駅が見えてきた。さすがの五條もここまでは追ってこれまい。急いで列車に乗り込む。ひと段落ついたな。……と、思っているとだ。
「みぃーつけたー」
「ひいいいいい!!」
『ひいいいいい!!』
俺も魔剣も変な声出てしまったではないか。なんでいるんだよ五條!
「な!なんでいるんだよ!?」
「……はぁ……はぁ……逃げ出したから急いで追いかけてきたんです!そうしたら!これですか!?修行終わってないでしょうが!」
「……五條、一つ聞いていいか?」
「はい?なんですか?」
「婿養子なんて俺いつ同意した?何月何日何時何分に!」
「な、なんのことでしょうか?」
五條の顔がさぁっと青ざめた。
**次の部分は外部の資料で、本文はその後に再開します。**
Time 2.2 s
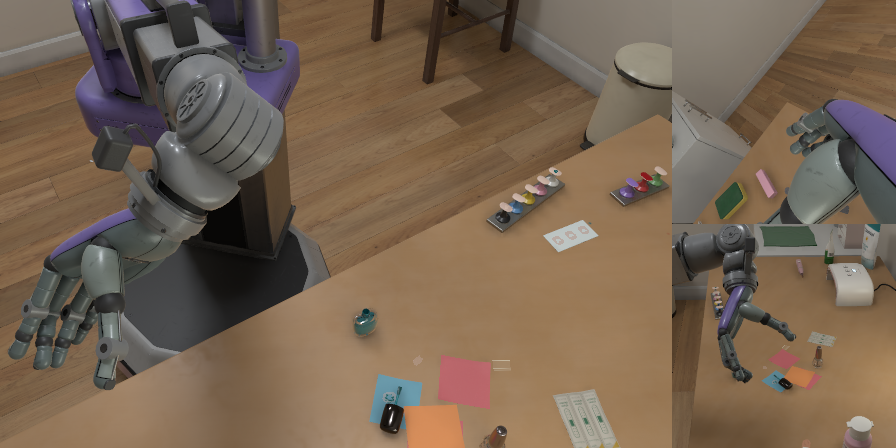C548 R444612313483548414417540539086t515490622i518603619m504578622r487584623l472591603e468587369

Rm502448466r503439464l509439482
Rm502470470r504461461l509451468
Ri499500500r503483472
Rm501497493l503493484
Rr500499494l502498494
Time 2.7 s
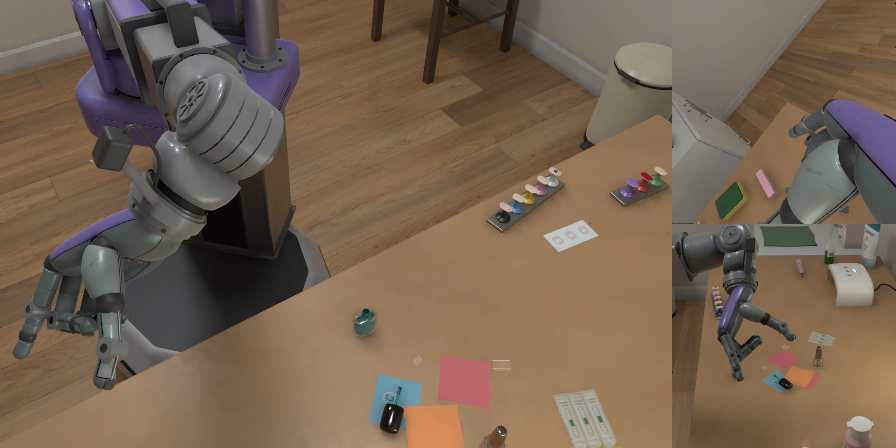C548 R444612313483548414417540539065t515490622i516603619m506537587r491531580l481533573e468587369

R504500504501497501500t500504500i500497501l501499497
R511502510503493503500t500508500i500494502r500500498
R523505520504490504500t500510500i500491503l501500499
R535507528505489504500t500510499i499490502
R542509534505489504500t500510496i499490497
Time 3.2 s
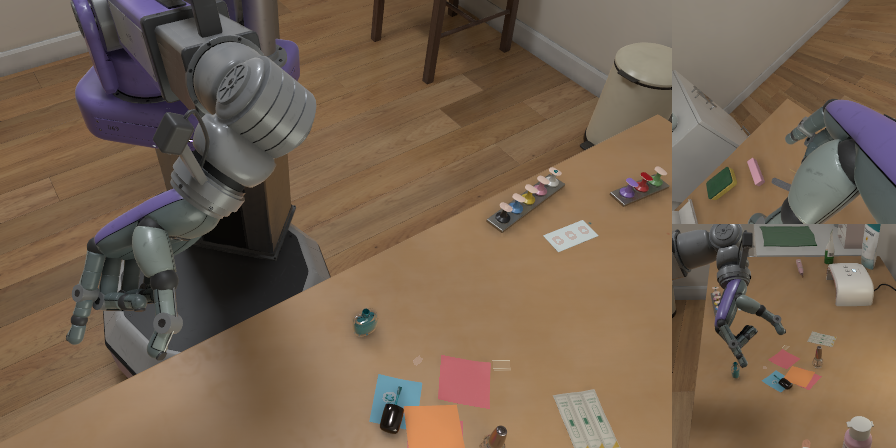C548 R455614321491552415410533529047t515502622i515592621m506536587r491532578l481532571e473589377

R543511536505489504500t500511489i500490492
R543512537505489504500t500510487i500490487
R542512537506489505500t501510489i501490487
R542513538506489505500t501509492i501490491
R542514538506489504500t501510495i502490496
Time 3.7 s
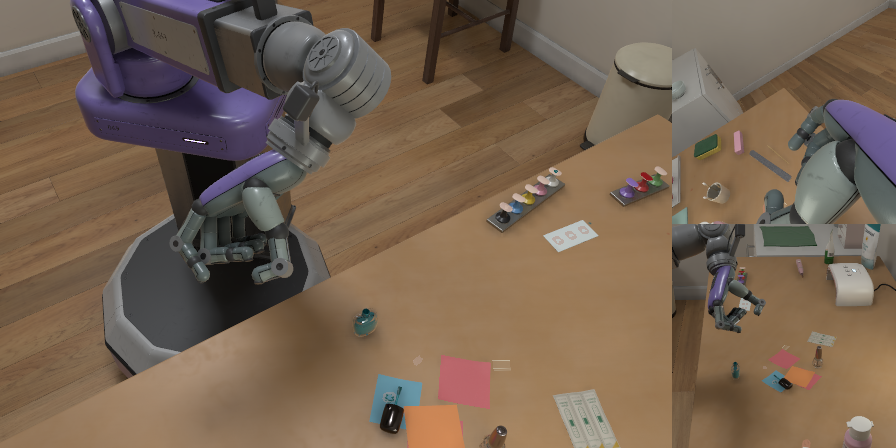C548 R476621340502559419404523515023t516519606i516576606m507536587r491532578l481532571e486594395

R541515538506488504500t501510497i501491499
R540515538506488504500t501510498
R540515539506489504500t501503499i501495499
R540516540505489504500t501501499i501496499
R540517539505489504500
なんのことかだと?しらばっくれるなよ!?
「霧島さんに全部聞いたぞ!勝手に婿養子にされてたまるか!」
「いやそれは……なんていうか、言葉の、あや……?」
「言葉のあやで済むかよ!俺の人生なんだと思ってんだ!」
「その、霧島さんって方、寺前様の良い方なんですか?」
「んなことねぇよ」
「おかしいですね……」
なん……だと……?
「霧島さん、『寺前様はわたしのこと大好きですから♡』とかおっしゃられてましたよ」
「えっ?」
「『まぁわたしはそこまででもないんですけどね……寺前様ったらわたし好きすぎて、なんでもうこれしょうがないですよね♡へへへ』とか言われていたんですが……」
「畜生!
女郎蜘蛛から逃げようと思ったら、逃げた先にも女郎蜘蛛いるのかよふざけんな!妄想力高すぎだろどいつもこいつも!邪神の前に俺の人生が危ない。
……とりあえず東京帰るまでの暇つぶしに、本でも買って行くことにしよう。せめてもの腹いせだ。どうせこの世がままならないなら、他の世界に没頭する時間も必要というものではないか。